U.S. stocks made a strong recovery this weekend even as stocks swung voraciously in both directions this week.
Wall street made its steepest fall since the last October sell-off as rising fears of inflation and news over the consumer prices leaping up to a 13 year high in April created waves of trepidation in the market. As the price on everything, ranging from cars to hotel-room bookings rose, accelerated by a rising demand for consumer goods, combined with increasing fears that the Federal Reserve will hold back on the easing monetary policies, Wall Street faced a flurry of panic in the beginning of the week which was calmed down by the Fed as many officials confirmed that the organization plans to continue the easing of monetary policies.

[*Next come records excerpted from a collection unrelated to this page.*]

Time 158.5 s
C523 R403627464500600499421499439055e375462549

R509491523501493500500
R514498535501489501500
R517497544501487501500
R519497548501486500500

As a result, even though the S&P 500 (GSPC), Dow Jones Industrial Average(DJI), and Nasdaq(IXIC) gained 1.5%, 1.1% and 2.3% respectively on its Friday close, the same 3 indices lost 0.35%, 1.04%, and 2.34% for the week.
Top Stories This Week
Companies ‘Wage’ A War For Labour
Low wage workers become retail and fast food company favourites as companies wage a war on hiring workers on a wide scale. Some of the biggest U.S. employers of entry level jobs like McDonalds (MCD) and Amazon (AMZN) are on the hunt for workers as they fight to increase pay and employment levels to lure people to their companies. Amazon said it would hire 75,000 workers and offer $1,000 signing bonuses, while McDonalds promised that it would hire 10,000 workers at company owned locations in the next 3 months, and would raise pay at those locations as well. Chipotle Mexican Grill Inc. (CMG) , AppleBee’s (DIN) and Yum! Brands (YUM) owned KFC are other such employers that aim to hire tens of thousands of workers as they look to restore indoor seating and bolster staffing.
As increased vaccinations, huge infrastructure plans and economic boosts are motivating retail giants to catch up with the rising customer demands and increased outdoor shoppings, companies face heavy competition in their struggle to find labour. As a result, average hourly wages have risen by 21 cents to $30.17 last month, according to a recent Labor Department report. In general, the prospects for employment in the U.S., especially for low level jobs is finally optimistic after a long slump caused by the coronavirus pandemic, which led to major employment cutbacks and cost reductions.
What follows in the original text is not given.